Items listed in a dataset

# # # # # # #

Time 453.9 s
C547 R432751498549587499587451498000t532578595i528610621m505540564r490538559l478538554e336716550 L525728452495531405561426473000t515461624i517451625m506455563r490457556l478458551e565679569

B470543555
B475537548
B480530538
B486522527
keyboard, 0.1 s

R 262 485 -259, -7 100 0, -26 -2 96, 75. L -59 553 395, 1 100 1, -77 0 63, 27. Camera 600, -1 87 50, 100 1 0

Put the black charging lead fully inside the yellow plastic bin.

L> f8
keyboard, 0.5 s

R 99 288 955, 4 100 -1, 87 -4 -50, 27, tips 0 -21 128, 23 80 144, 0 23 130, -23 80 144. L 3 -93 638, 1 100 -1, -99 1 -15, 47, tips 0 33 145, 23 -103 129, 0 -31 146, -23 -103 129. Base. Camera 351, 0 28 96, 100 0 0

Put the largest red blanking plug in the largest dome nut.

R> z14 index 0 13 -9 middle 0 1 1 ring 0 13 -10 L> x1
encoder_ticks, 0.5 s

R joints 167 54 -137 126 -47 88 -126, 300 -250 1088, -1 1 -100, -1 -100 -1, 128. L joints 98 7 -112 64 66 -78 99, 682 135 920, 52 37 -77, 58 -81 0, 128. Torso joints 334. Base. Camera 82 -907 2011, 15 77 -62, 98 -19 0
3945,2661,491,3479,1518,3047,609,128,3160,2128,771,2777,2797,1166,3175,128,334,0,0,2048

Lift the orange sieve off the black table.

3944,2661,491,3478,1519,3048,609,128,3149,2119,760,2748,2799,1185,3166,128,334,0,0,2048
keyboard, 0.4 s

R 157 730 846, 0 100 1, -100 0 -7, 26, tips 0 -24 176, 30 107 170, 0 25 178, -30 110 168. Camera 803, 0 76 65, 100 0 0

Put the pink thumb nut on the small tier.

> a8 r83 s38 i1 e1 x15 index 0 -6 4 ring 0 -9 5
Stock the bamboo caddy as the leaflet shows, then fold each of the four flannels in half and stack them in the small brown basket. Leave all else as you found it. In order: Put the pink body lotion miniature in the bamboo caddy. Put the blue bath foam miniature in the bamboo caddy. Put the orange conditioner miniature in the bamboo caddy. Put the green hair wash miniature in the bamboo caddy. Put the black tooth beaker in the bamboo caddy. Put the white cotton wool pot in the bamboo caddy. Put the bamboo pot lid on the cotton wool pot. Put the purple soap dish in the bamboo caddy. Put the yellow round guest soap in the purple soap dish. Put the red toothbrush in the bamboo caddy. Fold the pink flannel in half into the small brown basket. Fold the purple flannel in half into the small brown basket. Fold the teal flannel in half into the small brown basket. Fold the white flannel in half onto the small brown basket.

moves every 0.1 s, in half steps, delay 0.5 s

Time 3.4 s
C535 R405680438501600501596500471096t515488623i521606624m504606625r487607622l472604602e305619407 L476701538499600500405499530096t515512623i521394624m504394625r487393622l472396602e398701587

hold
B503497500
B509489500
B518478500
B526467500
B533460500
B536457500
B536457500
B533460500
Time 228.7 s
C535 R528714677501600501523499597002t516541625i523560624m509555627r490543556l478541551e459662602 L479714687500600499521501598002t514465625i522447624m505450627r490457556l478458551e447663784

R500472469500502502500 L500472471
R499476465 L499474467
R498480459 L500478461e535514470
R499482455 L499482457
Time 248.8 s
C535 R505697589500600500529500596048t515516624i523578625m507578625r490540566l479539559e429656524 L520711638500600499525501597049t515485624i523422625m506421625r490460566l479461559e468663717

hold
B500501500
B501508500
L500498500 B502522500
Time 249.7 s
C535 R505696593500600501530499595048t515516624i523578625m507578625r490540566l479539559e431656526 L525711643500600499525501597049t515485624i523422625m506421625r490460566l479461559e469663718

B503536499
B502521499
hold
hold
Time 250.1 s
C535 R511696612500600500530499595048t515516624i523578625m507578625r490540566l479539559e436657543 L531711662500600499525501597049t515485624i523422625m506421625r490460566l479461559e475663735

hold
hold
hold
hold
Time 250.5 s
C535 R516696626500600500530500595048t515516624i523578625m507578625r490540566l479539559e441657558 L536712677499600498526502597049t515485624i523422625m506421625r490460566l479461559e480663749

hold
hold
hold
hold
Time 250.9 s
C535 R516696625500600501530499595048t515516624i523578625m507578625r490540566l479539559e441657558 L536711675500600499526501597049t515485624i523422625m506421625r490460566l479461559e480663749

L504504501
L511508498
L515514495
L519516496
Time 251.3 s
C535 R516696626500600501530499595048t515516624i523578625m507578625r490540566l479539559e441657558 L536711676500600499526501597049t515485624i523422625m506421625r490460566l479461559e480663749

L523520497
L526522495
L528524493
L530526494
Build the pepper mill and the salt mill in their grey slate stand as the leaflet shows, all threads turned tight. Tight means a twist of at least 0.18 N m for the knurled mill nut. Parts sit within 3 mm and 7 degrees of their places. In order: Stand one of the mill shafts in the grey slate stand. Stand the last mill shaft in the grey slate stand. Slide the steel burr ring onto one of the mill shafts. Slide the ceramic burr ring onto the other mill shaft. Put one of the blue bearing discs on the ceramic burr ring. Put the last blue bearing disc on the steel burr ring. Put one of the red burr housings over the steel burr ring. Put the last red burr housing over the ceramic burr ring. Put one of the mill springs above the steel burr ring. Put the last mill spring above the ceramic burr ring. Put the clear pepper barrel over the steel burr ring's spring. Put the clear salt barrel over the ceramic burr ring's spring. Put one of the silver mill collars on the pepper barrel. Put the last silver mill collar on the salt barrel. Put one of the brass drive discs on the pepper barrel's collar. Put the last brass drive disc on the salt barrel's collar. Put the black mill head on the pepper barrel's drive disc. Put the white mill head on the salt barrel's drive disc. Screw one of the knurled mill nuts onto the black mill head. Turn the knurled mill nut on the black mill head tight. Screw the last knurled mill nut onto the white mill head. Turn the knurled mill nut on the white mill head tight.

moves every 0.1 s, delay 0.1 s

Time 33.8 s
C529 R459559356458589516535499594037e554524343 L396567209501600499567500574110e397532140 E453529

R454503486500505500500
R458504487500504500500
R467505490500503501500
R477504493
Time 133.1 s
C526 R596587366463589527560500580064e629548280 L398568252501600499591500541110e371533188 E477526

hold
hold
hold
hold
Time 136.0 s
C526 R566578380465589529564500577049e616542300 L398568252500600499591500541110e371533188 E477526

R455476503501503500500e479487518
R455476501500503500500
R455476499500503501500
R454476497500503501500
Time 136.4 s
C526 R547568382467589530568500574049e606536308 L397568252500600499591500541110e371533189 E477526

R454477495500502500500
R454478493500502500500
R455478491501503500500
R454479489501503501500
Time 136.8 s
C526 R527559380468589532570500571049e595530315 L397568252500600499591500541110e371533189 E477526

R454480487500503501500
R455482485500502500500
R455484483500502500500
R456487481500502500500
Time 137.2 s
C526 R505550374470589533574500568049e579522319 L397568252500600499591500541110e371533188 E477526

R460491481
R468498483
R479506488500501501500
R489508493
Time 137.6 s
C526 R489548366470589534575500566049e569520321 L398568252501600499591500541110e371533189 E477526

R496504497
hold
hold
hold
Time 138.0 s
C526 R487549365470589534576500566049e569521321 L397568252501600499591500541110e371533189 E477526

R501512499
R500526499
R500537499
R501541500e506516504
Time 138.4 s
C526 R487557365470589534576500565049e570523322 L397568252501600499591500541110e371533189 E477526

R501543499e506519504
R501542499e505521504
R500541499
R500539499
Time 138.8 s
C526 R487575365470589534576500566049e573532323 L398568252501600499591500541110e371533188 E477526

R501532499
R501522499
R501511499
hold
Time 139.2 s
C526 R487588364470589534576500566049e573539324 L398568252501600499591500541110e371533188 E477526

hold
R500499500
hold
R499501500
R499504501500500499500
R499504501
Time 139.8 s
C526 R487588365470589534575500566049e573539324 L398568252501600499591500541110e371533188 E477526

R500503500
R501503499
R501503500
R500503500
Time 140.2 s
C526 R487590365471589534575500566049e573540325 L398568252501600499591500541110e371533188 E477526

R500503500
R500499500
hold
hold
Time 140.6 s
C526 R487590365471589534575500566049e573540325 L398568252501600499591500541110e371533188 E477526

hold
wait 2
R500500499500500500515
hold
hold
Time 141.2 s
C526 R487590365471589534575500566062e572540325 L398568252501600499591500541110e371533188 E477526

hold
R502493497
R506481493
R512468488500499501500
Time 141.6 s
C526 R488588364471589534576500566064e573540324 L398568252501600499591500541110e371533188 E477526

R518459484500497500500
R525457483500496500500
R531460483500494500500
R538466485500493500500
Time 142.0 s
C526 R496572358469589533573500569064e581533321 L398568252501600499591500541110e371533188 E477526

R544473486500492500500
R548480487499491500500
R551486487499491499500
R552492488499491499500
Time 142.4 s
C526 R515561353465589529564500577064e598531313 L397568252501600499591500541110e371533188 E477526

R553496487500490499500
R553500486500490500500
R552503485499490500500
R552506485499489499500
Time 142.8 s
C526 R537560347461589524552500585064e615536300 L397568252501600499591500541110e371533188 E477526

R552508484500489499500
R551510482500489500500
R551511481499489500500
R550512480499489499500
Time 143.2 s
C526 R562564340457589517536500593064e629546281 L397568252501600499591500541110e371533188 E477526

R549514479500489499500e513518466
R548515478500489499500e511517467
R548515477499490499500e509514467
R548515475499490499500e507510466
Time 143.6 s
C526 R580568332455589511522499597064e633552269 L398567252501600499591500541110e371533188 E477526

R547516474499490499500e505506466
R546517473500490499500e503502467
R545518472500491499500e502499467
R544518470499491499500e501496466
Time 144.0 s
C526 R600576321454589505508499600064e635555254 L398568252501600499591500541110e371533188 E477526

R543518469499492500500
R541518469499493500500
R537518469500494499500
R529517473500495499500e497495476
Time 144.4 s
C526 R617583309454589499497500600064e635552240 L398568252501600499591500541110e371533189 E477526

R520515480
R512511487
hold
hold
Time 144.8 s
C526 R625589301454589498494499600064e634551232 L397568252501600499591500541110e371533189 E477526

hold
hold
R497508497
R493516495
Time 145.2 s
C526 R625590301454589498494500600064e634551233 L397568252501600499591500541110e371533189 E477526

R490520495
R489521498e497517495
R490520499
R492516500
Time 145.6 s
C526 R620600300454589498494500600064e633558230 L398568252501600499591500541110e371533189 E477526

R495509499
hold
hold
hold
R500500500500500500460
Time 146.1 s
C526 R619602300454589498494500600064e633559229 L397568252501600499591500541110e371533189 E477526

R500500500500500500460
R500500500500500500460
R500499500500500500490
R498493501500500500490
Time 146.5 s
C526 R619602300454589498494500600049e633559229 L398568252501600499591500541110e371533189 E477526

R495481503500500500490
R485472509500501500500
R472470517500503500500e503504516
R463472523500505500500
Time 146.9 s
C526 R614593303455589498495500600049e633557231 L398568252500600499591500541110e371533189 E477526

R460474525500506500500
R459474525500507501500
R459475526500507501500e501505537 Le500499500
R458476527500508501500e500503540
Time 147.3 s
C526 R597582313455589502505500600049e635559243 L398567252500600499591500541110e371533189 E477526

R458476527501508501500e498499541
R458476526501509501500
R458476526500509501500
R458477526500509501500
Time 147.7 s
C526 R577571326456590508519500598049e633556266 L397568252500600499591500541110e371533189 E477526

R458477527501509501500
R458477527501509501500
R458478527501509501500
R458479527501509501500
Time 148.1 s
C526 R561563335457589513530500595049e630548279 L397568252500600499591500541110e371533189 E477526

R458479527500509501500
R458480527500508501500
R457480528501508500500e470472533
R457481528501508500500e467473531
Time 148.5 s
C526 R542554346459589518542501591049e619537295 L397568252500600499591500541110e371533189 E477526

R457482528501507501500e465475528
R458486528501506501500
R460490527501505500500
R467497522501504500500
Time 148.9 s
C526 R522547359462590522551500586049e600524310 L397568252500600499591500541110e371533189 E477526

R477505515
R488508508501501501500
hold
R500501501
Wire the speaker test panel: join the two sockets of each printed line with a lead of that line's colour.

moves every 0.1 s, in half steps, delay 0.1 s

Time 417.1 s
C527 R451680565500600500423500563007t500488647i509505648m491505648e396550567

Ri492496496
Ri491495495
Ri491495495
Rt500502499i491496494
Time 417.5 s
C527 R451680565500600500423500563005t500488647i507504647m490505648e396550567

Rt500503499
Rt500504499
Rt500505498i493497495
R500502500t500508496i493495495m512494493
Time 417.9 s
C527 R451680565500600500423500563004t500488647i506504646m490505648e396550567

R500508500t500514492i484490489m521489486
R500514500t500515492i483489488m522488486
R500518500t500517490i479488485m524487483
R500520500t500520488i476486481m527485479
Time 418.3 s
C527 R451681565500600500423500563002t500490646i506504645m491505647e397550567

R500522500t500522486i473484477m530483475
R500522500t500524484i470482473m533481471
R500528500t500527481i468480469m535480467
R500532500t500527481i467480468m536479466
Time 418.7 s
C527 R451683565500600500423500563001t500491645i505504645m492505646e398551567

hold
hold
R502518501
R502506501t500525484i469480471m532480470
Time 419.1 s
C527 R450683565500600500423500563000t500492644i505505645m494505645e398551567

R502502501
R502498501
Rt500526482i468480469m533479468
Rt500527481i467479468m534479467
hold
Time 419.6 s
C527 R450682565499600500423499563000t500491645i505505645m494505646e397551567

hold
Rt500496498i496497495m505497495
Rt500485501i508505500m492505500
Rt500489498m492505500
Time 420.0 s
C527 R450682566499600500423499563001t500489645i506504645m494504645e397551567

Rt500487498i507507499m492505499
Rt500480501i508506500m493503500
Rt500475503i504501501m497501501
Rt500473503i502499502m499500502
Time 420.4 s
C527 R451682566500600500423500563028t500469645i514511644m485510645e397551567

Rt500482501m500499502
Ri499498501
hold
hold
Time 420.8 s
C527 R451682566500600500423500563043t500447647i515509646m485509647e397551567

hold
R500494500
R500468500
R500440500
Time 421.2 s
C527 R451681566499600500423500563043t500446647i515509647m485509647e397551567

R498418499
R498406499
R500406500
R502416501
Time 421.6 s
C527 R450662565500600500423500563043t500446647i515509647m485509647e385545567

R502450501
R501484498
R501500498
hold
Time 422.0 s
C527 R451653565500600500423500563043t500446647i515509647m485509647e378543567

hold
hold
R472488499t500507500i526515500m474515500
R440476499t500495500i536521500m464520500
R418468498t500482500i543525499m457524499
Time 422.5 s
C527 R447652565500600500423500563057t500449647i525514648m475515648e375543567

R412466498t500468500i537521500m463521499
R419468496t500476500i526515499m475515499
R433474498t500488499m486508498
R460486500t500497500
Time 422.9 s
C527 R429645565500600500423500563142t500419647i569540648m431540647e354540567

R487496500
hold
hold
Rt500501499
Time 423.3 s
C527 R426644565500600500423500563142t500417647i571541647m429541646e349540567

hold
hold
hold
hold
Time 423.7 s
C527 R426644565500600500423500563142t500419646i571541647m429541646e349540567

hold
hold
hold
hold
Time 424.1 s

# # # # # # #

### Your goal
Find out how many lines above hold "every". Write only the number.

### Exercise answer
3